Adaptive Virtual Instance Consolidation for Enhanced load Balancing in Cloud Data Centers
International Journal of Development Research
Adaptive Virtual Instance Consolidation for Enhanced load Balancing in Cloud Data Centers
Received 11th February, 2024; Received in revised form 26th March, 2024; Accepted 09th April, 2024; Published online 30th May, 2024
Copyright©2024, Balaji et al., This is an open access article distributed under the Creative Commons Attribution License, which permits unrestricted use, distribution, and reproduction in any medium, provided the original work is properly cited.

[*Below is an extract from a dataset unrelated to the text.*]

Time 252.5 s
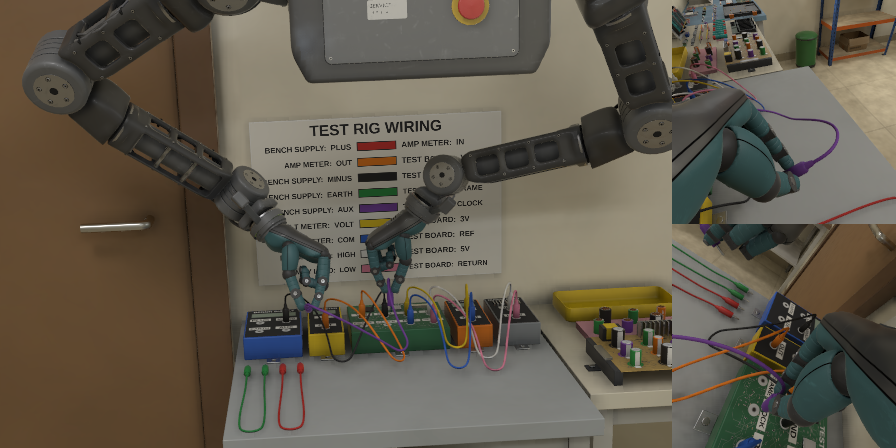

Cloud computing offers significant benefits to commercial clients by efficiently handling expanding workloads in a planned manner. The primary enabling technology for cloud computing is virtualization, which simplifies infrastructure management and usage. This paper leverages virtualization to promote green computing and allocate resources based on workload requirements. By minimizing skewness and mixing diverse workloads, server utilization is increased. However, managing client demand poses challenges, which are addressed through Virtual Machine (VM) technology to dynamically allocate resources. The implementation of a virtualized environment is expected to reduce job response times and optimize task execution based on resource availability. VMs are assigned to users according to their needs, and VM live migration facilitates VM and Physical Machine (PM) mapping. Efficient utilization of cloud resources helps balance workloads and prevent system slowdowns. A local negotiation-based VM consolidation technique is employed to anticipate task requests and generate virtual space. A co-location strategy combines small, empty rooms to enhance server performance, while a self-destruction strategy eliminates inaccurate data based on time-to-live property. Real-time resource allocation and an online prediction model aid in determining partition sizes for reduction jobs and dynamically allocating resources to reducers with large partitions to expedite task completion.